6 May 2000 | by (Syracuse, NY) – See all my reviews

Watching "Staying Alive" will do that to you. A truly perplexing movie it raises all sorts of questions like "Why was this thing made?" and "Why would Travolta do this?" I guess those were pretty lean years for Barbarino, so we should cut him some slack. Now Sylvester Stallone, he should have known better.

"Staying Alive" is the sequel to the hit, and FAR superior movie, "Saturday Night Fever." This film is hardly a sequel people were crying out to see, and it doesn't surprise me in the least that it's a very obscure movie.

Travolta reprises his "Fever" role, as Tony Manero, the big-haired, tight-clothes, bad-accented dancer from Brooklyn. On his own and trying to make it as a dancer, he works his hardest to become a big star. Does he make it? Well you have to watch, and let me tell you it's a riveting ride.

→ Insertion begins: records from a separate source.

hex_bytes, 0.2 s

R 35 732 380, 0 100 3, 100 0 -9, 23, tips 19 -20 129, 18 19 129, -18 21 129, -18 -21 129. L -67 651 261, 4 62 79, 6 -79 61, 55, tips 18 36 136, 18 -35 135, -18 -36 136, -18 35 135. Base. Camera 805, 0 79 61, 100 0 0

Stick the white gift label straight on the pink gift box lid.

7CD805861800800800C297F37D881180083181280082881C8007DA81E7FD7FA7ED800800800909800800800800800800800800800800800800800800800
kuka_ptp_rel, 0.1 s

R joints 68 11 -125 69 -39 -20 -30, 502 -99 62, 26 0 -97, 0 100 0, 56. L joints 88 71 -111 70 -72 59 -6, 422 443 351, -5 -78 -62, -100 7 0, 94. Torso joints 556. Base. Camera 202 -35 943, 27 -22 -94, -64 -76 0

Or not. "Alive" is a terribly funny movie, for all the wrong reasons. The play Tony ends up in is a particular highlight. Called "Satan's Alley," it's a man's descent into hell, full of laser lights, mist, and scantily clad women. This is the first Broadway movie I had heard of that was totally dancing, no singing, speaking, or character development. Kudos to the fact checker for the film, who had obviously seen a lot of Broadway shows. Even "Cats" was more coherent than that piece of crap.

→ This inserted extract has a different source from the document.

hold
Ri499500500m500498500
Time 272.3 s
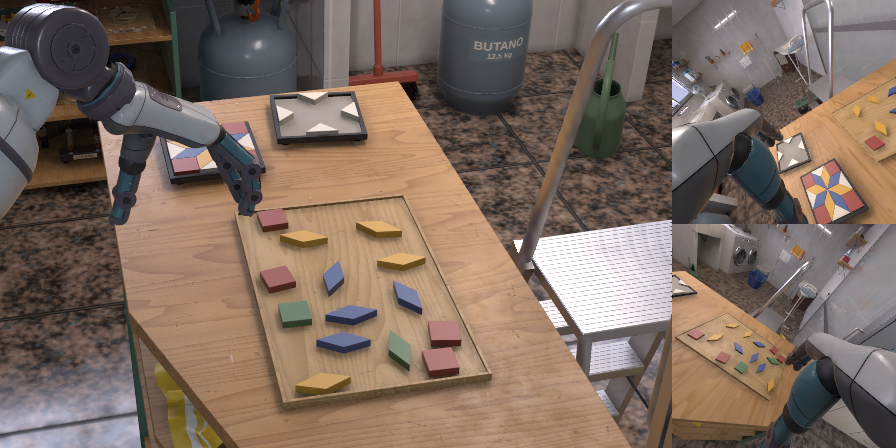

But the real highlight is Travolta himself. As directed by Stallone, he bears more than a passing resemblance to Rambo in almost every scene of consequence. Every single time the guy dances in the movie one of two things happen. Either A) he gets really sweaty and greasy, or B) you get tons of shot of his disgusting package. Those dance pants are WAY too tight.

"Staying Alive" is a bizarre movie. You get the feeling Stallone and the rest of the crew thought they were making an incredible movie. It shows in every self-obsessed frame of this film; it takes itself way too seriously and ends up looking absolutely ridiculous. Recommended for fans of ridiculously poor movies.